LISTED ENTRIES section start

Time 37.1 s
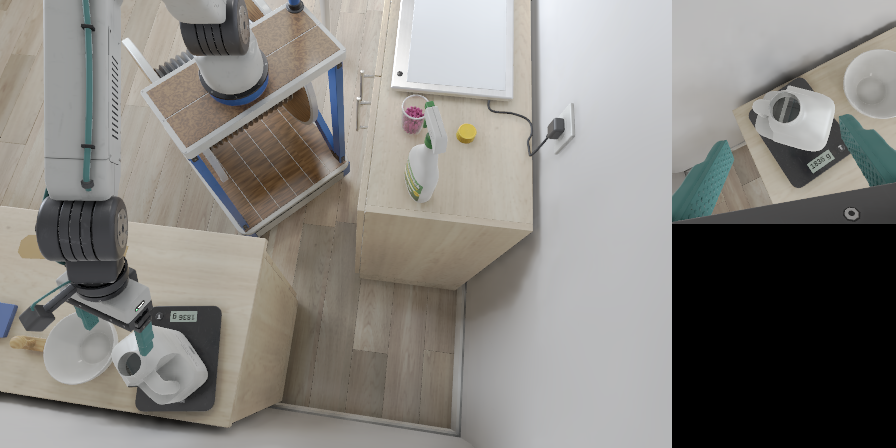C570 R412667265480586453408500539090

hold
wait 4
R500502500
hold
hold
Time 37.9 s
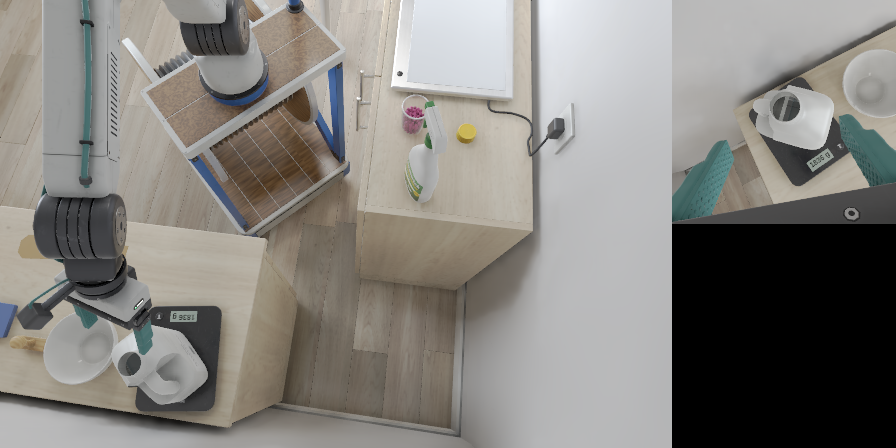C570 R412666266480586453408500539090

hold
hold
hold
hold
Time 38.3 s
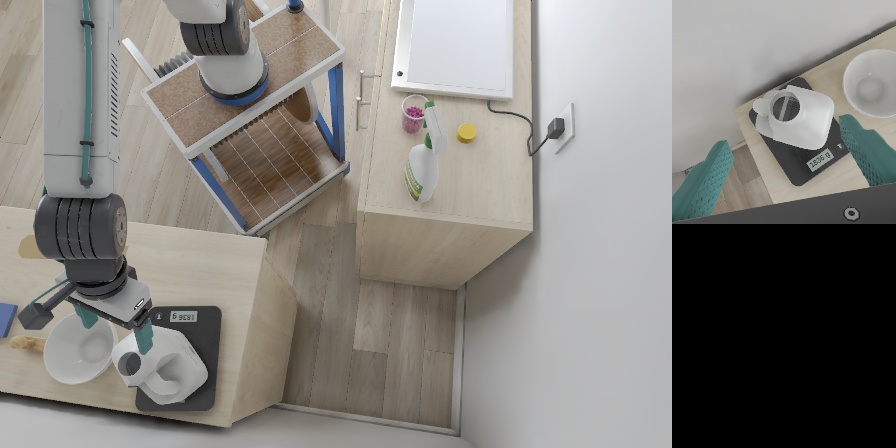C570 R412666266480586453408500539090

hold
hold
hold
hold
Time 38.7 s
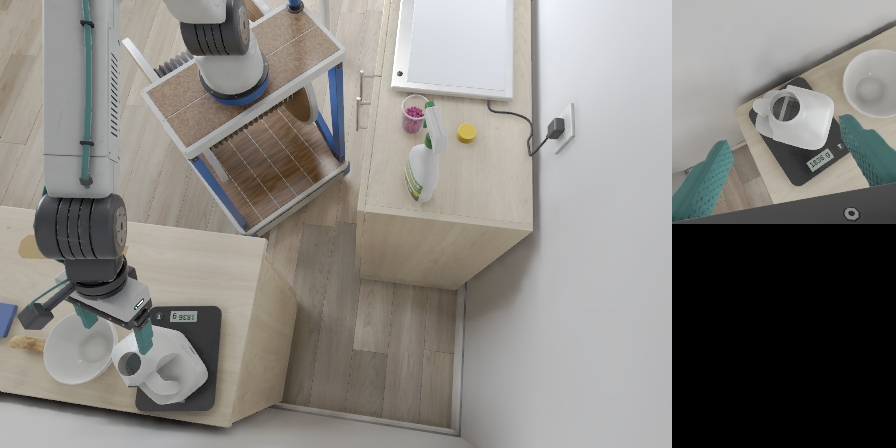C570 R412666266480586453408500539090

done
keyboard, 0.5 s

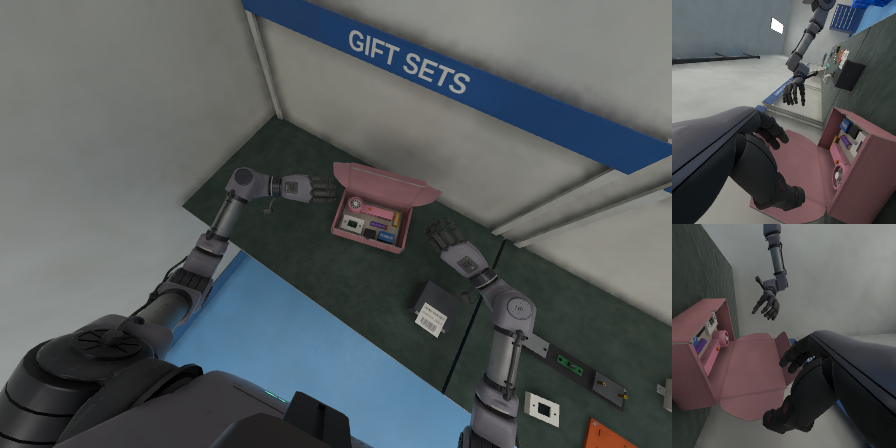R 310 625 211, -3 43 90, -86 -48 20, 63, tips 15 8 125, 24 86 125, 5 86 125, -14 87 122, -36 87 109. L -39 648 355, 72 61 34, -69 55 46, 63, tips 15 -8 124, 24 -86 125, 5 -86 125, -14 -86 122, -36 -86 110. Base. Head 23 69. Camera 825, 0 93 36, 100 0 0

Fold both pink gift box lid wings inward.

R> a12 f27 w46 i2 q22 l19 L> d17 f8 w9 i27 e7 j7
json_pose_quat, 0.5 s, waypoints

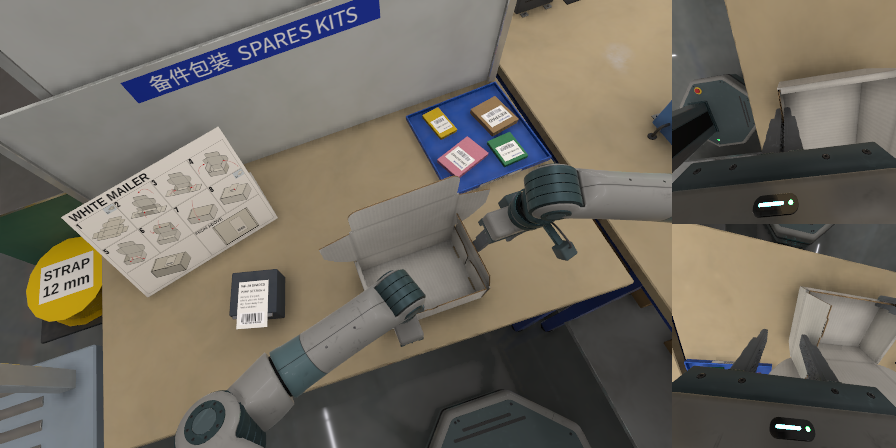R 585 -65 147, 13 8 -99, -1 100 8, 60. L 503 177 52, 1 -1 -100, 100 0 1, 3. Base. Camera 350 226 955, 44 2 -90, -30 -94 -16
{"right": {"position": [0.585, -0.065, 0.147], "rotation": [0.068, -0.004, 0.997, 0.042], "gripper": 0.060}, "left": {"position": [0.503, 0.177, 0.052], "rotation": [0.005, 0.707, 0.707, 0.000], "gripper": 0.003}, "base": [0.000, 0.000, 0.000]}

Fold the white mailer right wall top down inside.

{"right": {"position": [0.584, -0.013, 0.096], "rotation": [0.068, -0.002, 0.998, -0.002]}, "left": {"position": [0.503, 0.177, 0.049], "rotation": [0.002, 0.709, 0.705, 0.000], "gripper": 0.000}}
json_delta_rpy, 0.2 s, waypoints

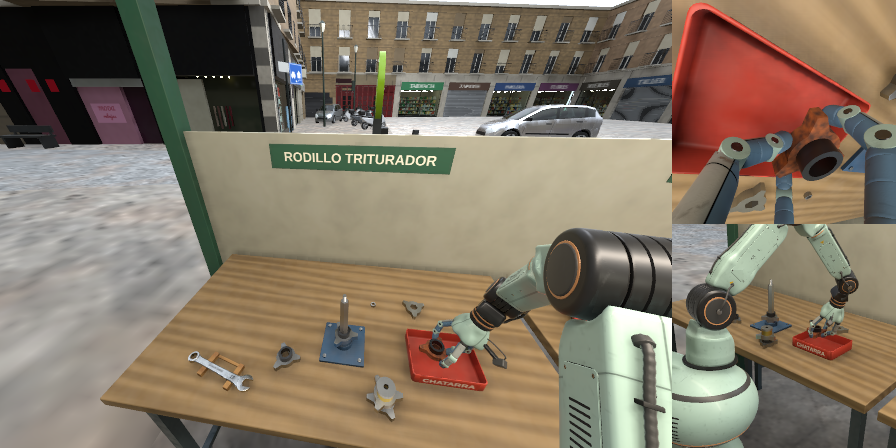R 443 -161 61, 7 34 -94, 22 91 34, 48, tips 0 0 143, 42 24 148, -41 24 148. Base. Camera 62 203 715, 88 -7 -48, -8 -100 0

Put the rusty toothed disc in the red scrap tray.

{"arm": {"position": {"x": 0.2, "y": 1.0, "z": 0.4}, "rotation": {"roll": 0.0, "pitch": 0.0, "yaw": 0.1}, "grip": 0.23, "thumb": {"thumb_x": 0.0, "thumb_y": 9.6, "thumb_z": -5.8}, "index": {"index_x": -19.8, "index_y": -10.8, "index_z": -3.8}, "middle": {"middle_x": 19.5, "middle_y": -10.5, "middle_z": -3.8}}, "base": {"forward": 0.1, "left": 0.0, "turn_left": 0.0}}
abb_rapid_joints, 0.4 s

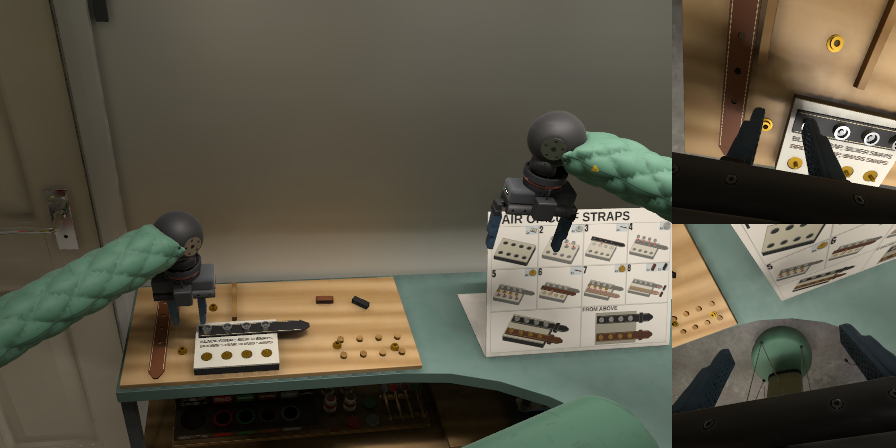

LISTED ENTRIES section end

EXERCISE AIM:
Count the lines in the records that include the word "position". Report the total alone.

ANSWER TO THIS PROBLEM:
3